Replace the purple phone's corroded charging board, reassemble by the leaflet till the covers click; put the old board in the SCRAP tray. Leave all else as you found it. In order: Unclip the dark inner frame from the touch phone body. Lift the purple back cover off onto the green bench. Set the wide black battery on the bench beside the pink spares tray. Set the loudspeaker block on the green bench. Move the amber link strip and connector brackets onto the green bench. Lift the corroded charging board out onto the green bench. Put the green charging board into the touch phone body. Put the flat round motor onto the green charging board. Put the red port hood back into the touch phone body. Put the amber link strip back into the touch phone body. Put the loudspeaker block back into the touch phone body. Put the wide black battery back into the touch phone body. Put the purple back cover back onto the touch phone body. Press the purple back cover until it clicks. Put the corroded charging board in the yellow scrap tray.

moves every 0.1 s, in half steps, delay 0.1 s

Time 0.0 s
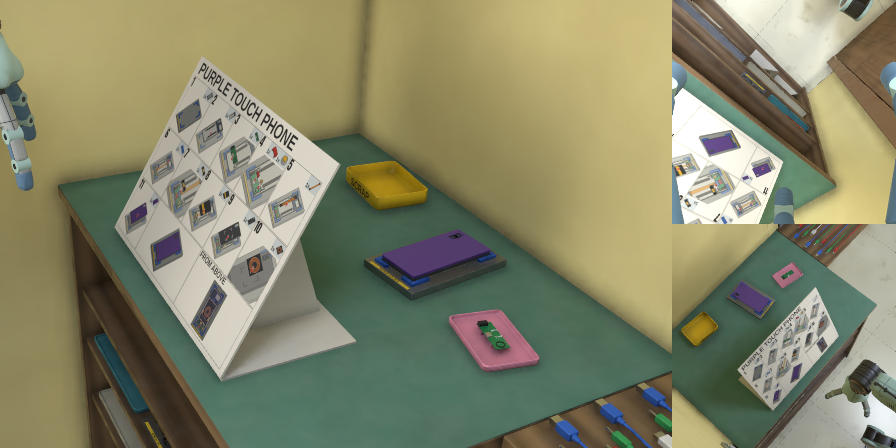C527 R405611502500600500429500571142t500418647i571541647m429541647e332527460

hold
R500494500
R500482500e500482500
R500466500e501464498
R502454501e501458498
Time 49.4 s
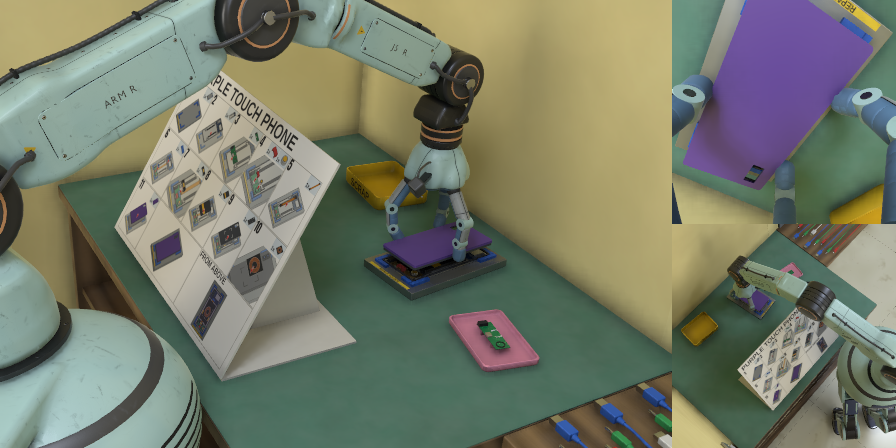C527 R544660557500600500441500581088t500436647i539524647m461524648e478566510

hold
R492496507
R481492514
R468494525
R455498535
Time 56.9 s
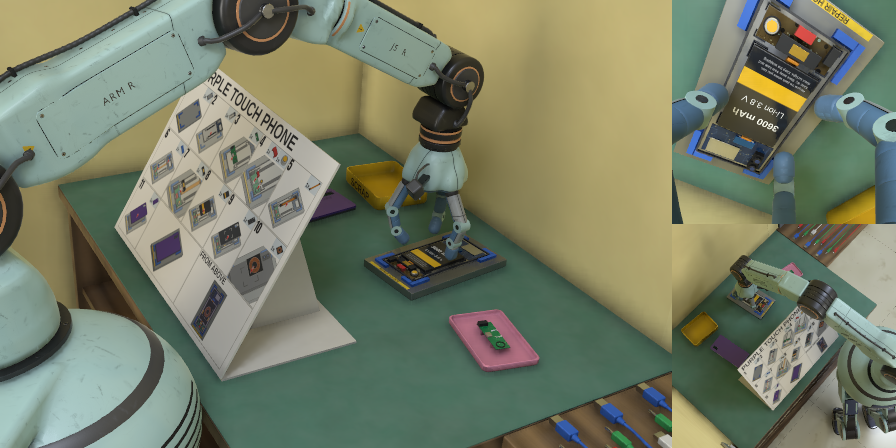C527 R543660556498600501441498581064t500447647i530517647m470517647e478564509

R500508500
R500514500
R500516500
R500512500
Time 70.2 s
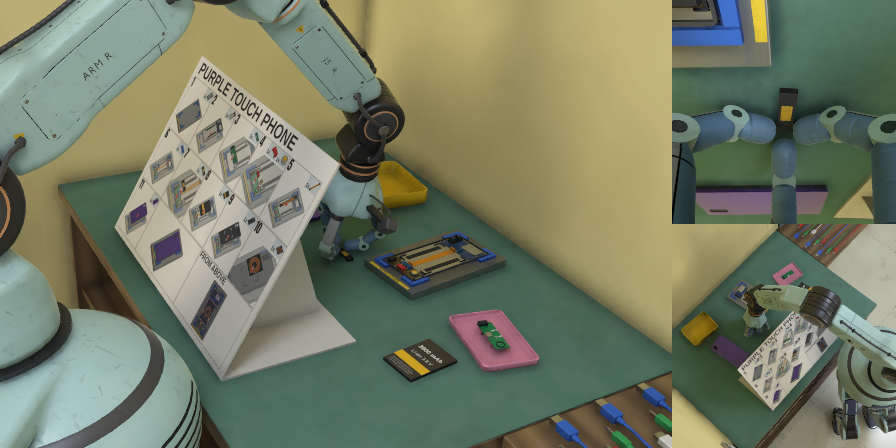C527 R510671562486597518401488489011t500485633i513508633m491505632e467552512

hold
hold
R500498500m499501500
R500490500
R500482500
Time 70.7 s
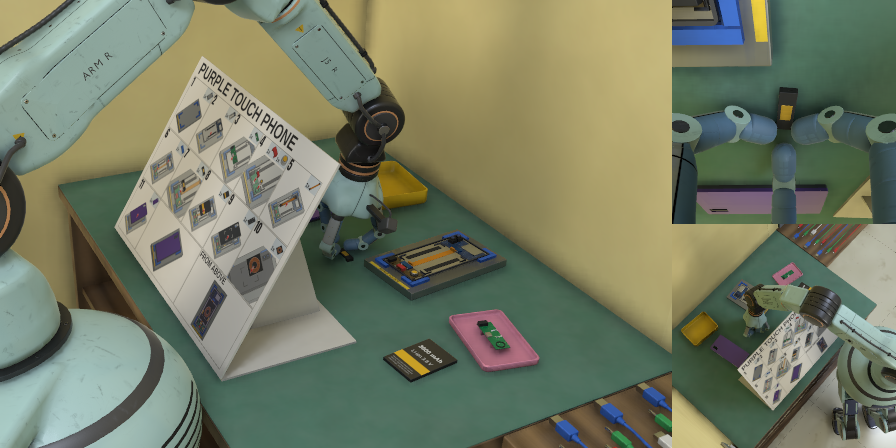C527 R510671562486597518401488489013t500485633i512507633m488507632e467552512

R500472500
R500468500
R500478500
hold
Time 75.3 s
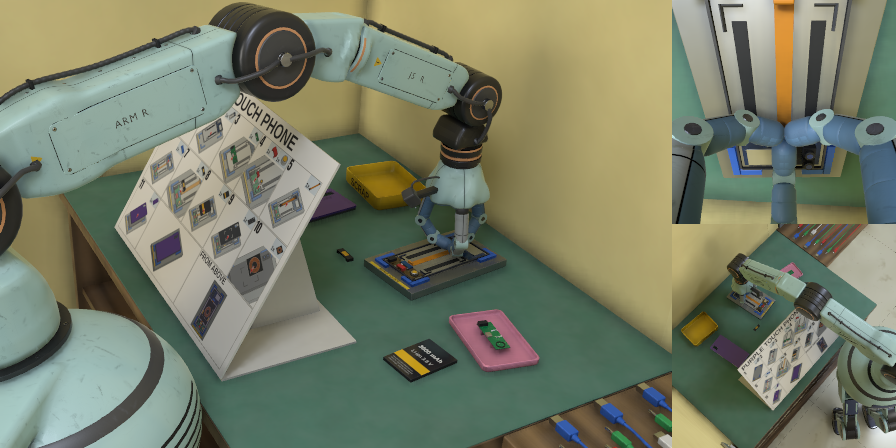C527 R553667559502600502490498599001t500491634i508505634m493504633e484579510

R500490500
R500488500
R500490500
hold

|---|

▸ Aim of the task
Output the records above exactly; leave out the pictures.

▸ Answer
Replace the purple phone's corroded charging board, reassemble by the leaflet till the covers click; put the old board in the SCRAP tray. Leave all else as you found it. In order: Unclip the dark inner frame from the touch phone body. Lift the purple back cover off onto the green bench. Set the wide black battery on the bench beside the pink spares tray. Set the loudspeaker block on the green bench. Move the amber link strip and connector brackets onto the green bench. Lift the corroded charging board out onto the green bench. Put the green charging board into the touch phone body. Put the flat round motor onto the green charging board. Put the red port hood back into the touch phone body. Put the amber link strip back into the touch phone body. Put the loudspeaker block back into the touch phone body. Put the wide black battery back into the touch phone body. Put the purple back cover back onto the touch phone body. Press the purple back cover until it clicks. Put the corroded charging board in the yellow scrap tray.

moves every 0.1 s, in half steps, delay 0.1 s

Time 0.0 s
C527 R405611502500600500429500571142t500418647i571541647m429541647e332527460

hold
R500494500
R500482500e500482500
R500466500e501464498
R502454501e501458498
Time 49.4 s
C527 R544660557500600500441500581088t500436647i539524647m461524648e478566510

hold
R492496507
R481492514
R468494525
R455498535
Time 56.9 s
C527 R543660556498600501441498581064t500447647i530517647m470517647e478564509

R500508500
R500514500
R500516500
R500512500
Time 70.2 s
C527 R510671562486597518401488489011t500485633i513508633m491505632e467552512

hold
hold
R500498500m499501500
R500490500
R500482500
Time 70.7 s
C527 R510671562486597518401488489013t500485633i512507633m488507632e467552512

R500472500
R500468500
R500478500
hold
Time 75.3 s
C527 R553667559502600502490498599001t500491634i508505634m493504633e484579510

R500490500
R500488500
R500490500
hold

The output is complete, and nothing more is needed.